Darlene gave her a speculative appraisal, as if to determine her sincerity. "Honey, you just said the right thing to the right person," she said, her face suddenly aglow with a warm smile. "Because listen, girl, I do not hold with abortion. It's against everything I stand for and dream about. I adore kids… I mean I really love them. That's why I've gotta work around 'em every day. You see, Johnny and me… we can't have kids. It's me, and it's purely physical, or glandular or whatever-the-hell they want to call it.

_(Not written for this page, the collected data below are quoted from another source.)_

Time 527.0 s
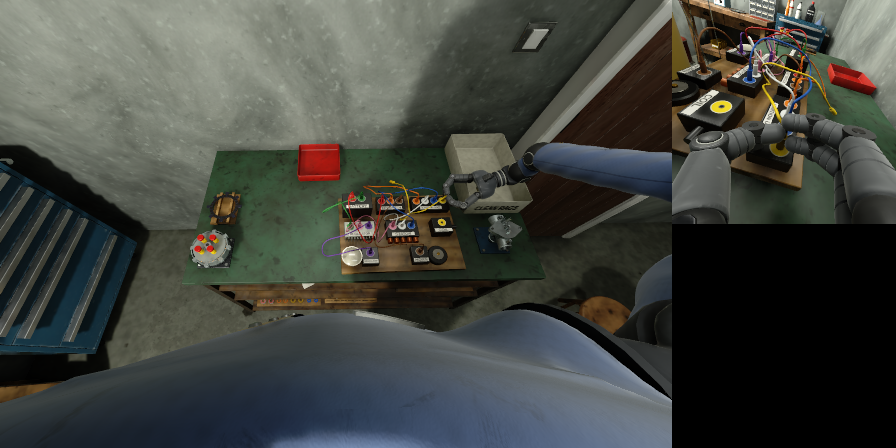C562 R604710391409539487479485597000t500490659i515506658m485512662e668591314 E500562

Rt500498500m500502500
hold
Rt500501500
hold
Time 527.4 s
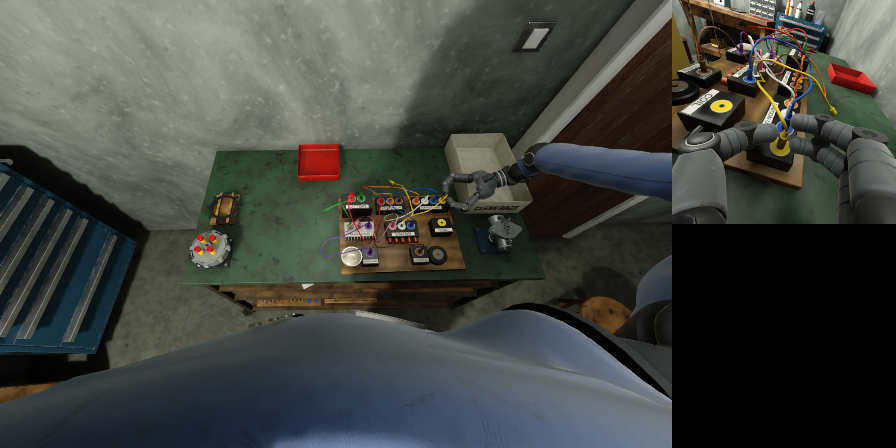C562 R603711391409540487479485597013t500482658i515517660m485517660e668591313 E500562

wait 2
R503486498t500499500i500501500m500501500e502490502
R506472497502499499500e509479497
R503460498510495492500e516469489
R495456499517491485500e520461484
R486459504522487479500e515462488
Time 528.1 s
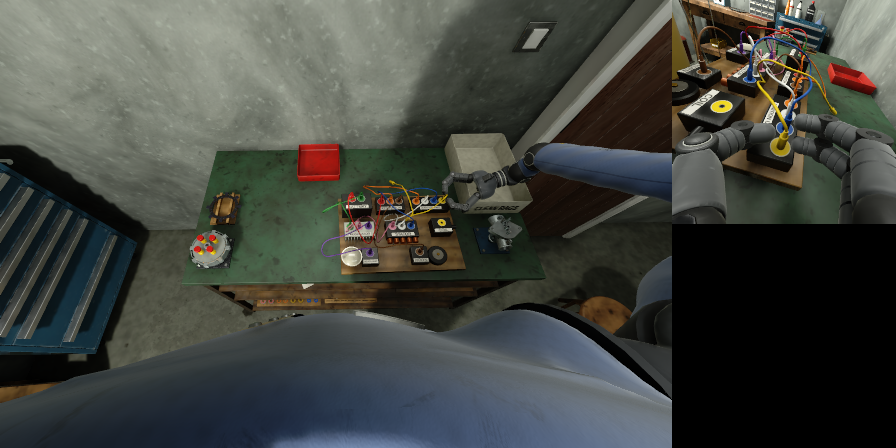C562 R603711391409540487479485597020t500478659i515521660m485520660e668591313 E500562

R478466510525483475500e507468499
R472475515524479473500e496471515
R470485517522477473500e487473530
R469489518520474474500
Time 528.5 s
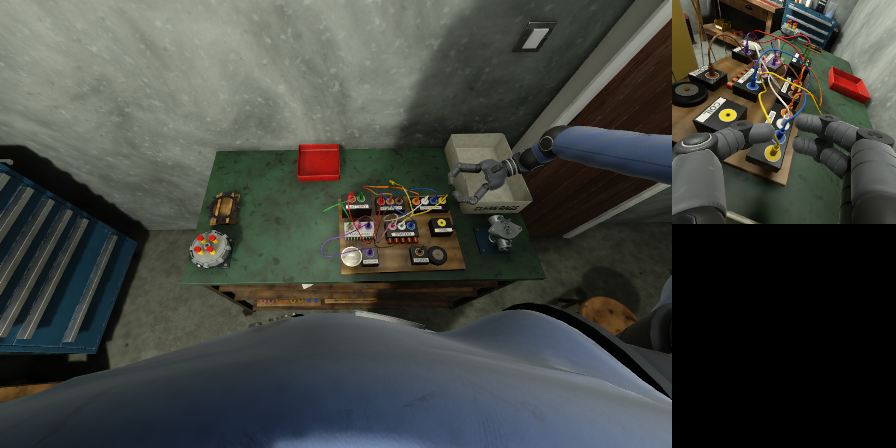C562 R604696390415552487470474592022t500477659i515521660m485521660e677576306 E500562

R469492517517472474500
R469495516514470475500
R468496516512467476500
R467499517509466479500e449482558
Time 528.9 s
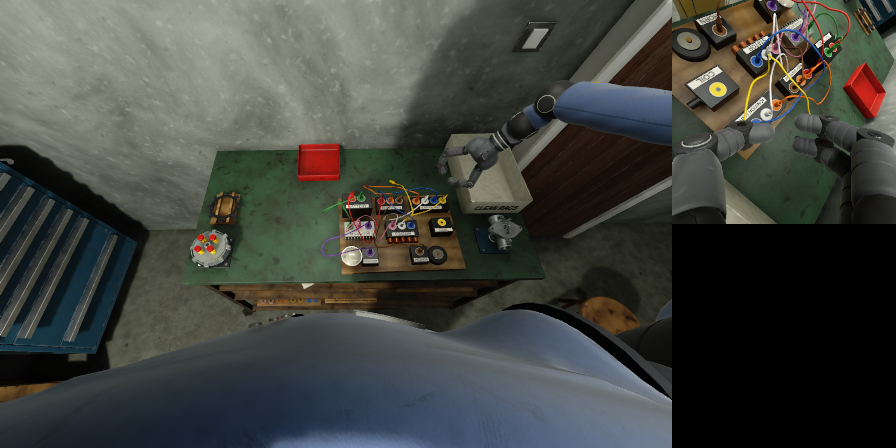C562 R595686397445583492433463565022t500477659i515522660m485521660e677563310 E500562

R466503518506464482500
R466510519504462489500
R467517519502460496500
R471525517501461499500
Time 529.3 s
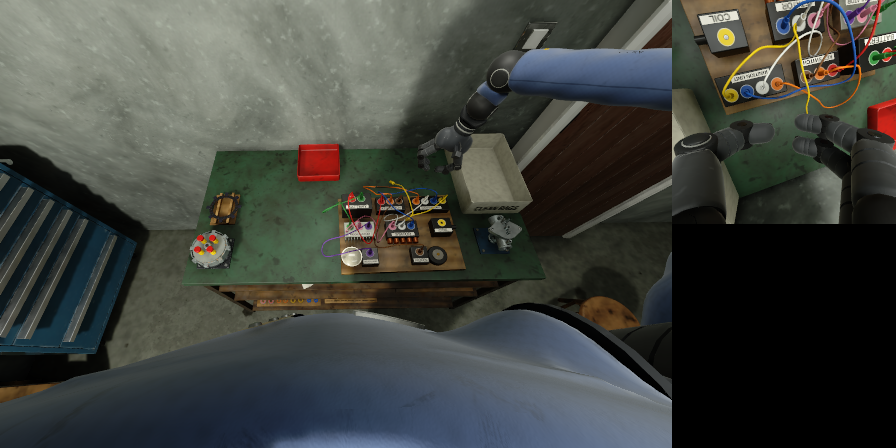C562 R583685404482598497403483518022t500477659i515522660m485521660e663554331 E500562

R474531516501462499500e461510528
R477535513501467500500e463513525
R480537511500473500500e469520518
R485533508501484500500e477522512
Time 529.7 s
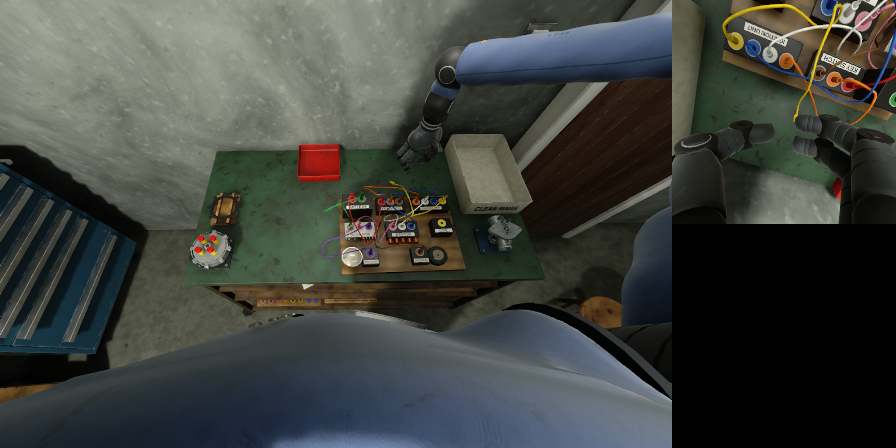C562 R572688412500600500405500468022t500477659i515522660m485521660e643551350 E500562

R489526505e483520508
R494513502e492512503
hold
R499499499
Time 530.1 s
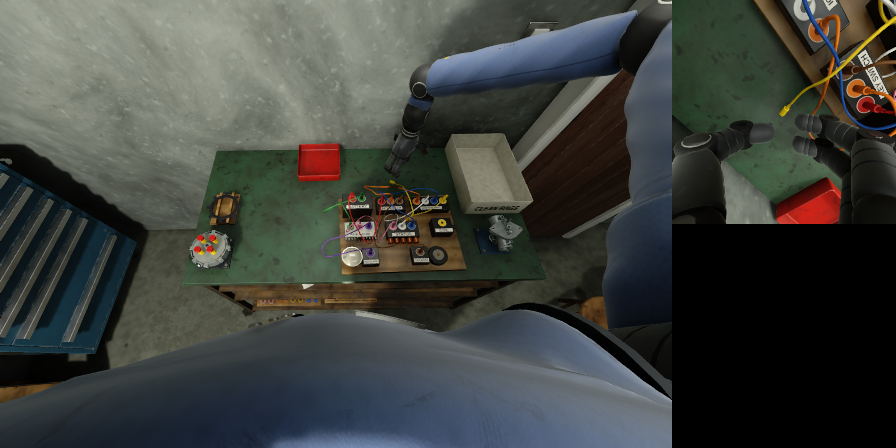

Darlin', I cannot produce to save my soul, and I'm here to tell ya we have tried everything from hormones to voodoo to inhaling the bottled-breath of five trapped virgins… (that's a brand new one, hot from Europe!) All of which is one of the many reasons why my Johnny's such a sweet livin' doll of a husband, because… if he wanted to blast out on his own he could populate the whole Bay Area with all that juicy equipment he's got goin' for him-you dig?"

Smiling, Linda nodded, vividly recalling some of the plunging sessions which she, Darlene and Brad had managed with the heftily-built Johnny Morrison. Those many hours and moments had caused Linda to believe strongly in a nationwide program of 'Sex Education For Adults,' proving conclusively that one's body can go on living after marriage.